The best-valued ortho practices have diversified referral bases: no single referring practice represents more than 10% of starts, and the top ten referrers collectively represent 40-50% of starts. The rest comes from patient word-of-mouth, Google, Instagram, and orthodontist-controlled marketing.

The Math on a Typical Two-Phase Practice

Consider a single-location orthodontic practice in a suburban market: $2.4M trailing 12-month collections, 30 new starts per month, 55% Phase 1/Phase 2 combined contracts, $780K SDE (32.5% margin), one owner-orthodontist plus two assistants and a treatment coordinator.

Headline valuation on SDE alone: 3.5x SDE = $2.73M. But then the deferred revenue adjustment kicks in. The practice carries roughly $950K of deferred revenue (services-owed obligations) on the balance sheet. After a working capital adjustment of roughly $750K (the portion of deferred revenue that represents cash collected but services not yet provided), the seller actually nets closer to $1.98M.

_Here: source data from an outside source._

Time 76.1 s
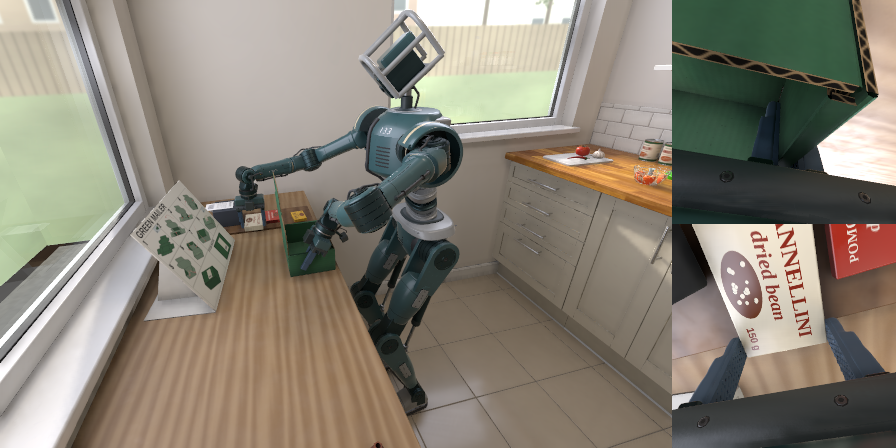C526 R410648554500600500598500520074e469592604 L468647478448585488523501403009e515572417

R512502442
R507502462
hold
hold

To a DSO like Smile Doctors, the same practice converts to roughly $520K EBITDA after replacing owner comp. At 9x, headline is $4.68M — but again, the deferred revenue adjustment reduces net proceeds meaningfully. With DSOs, these adjustments are sometimes structured as reductions to the equity rollover rather than cash at close, which affects the tax treatment but not the overall economics.

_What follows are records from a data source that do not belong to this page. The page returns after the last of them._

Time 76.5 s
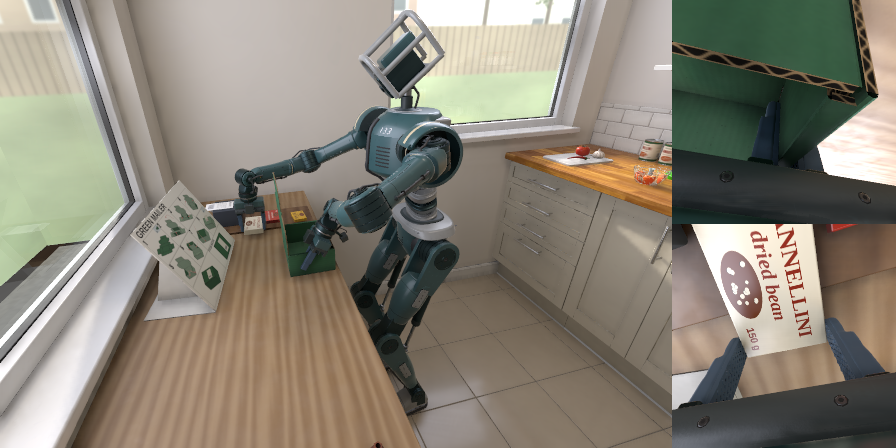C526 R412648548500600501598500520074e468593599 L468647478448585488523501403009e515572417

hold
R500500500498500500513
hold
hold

The lesson: the headline multiple on an ortho practice rarely equals the actual check you take home. Understanding the deferred revenue haircut before going to market is how you avoid being surprised at closing.

Preparing a Two-Phase Practice for Sale

The prep priorities are different from general dentistry. Focus on: (1) clean treatment plan documentation with deferred revenue quantified monthly; (2) 36 months of new-starts data segmented by treatment type; (3) referral source diversification; (4) updated contract templates that don't lock Phase 2 pricing; and (5) associate coverage that can complete in-process Phase 2 treatments after your transition.

For broader context on how orthodontics fits in the dental specialty M&A landscape, see our dental practice valuation guide. And for the broader exit timeline, the preparing your business for sale playbook applies, though orthodontic-specific items like treatment plan scheduling and deferred revenue quantification need to be started earlier than in general dentistry — ideally 24 months before going to market.

The Bottom Line

Two-phase orthodontic practices have the highest gap between headline valuation and net seller proceeds in all of dental M&A. The deferred revenue liability is real, the contract carry-over to buyers is real, and the treatment plan documentation is non-negotiable. Orthodontists who understand these dynamics 24 months before selling — and fix their contract templates, clean up their treatment plan reporting, and diversify their referral base — consistently get 15-25% higher net proceeds than orthodontists who just show up with a trailing 12-month collections report and expect 3.5x SDE. The diligence in this specialty is unforgiving, but it rewards preparation generously.